Q: Can I put an arbitrary YSON structure in a table cell?
A: Yes. You can use columns of type any
.
Q: Can I modify a table's schema?
A: Yes. You can find examples and limits in the Table schema section.
Q: How large are the files the system supports?
A: The formal limit on file length is just a 64-bit integer. In actual fact, it is the amount of free space on the cluster's nodes. Since a file is broken down into chunks, it does not have to be stored on a single node. Therefore, it can be larger than the size of a single hard drive. On the other hand, files this large cannot be fed to jobs in their entirety, so any processing will be limited to using the read_file command and to reading by ranges.
Q: How do I move a table from an HDD to an SSD?
A: You can change the medium type for a table (same as for a file) by editing the table's primary medium via the primary_medium
attribute. Before modifying this attribute, you need to unmount your table (and probably remount it when done to return things to the way they were). For example:
yt unmount-table --sync //home/path/to/table
yt set //home/path/to/table/@primary_medium ssd_blobs
yt mount-table --sync //home/path/to/table
Immediately after you set the attribute, new data will start writing to an SSD while old data will be moved in the background. For more information about controlling this process and tracking its progress, please see the section on static tables.
Q: What do I do if table reads are slow?
A: There is a dedicated page about this.
Q: How do I reduce the number of chunks I am using in my quota?
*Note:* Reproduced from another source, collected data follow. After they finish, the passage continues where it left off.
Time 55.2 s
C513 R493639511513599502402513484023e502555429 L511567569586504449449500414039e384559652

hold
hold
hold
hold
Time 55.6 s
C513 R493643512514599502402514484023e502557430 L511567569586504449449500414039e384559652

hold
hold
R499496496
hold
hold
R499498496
A: If these chunks are taken up by tables (which is the most common scenario), you need to run a Merge operation with combine_chunks = %true
.
This will rebuild your table from larger chunks, thereby reducing the use of chunks within your quota. You can use something like the command below to start the operation from the command line.
yt merge --src table --dst table --spec "{combine_chunks=true}"
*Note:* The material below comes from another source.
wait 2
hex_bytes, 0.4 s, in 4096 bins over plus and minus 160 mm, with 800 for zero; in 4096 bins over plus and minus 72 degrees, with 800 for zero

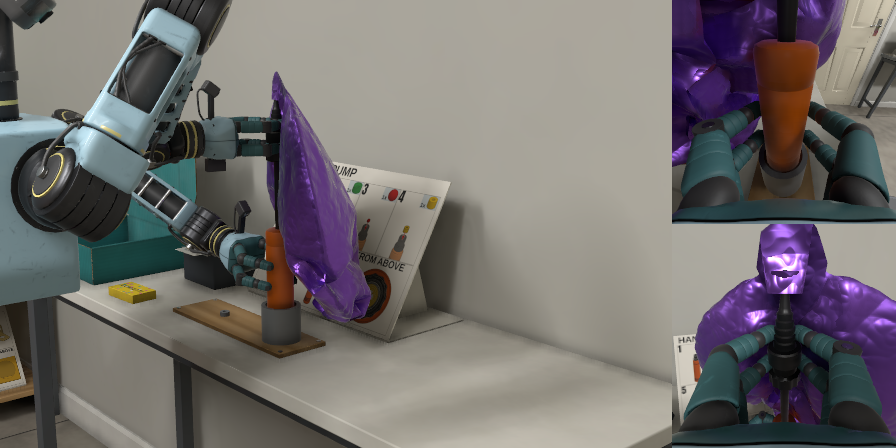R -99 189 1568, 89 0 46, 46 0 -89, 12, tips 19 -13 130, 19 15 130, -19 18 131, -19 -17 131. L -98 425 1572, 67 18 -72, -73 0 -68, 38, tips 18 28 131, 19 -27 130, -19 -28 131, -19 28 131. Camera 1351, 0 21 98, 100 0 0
There is also a way of monitoring chunk usage without running a separate operation. For more information, see Merging chunks automatically on operation exit.
In certain cases, files may use large numbers of chunks (for instance, when you are always appending small fragments to existing files). At present, there are no ready-made recipes (similar to a merge operation) for combining file chunks. The simplest advice that we can give is to run the following combination: yt read-file //path/to/file | yt write-file //path/to/file
. This will make the entire data stream go through the client, of course.
Q: I am getting the Format "YamredDsv" is disabled error. What should I do?
A: It is true that the YAMRED_DSV
format is no longer supported. Use a different format.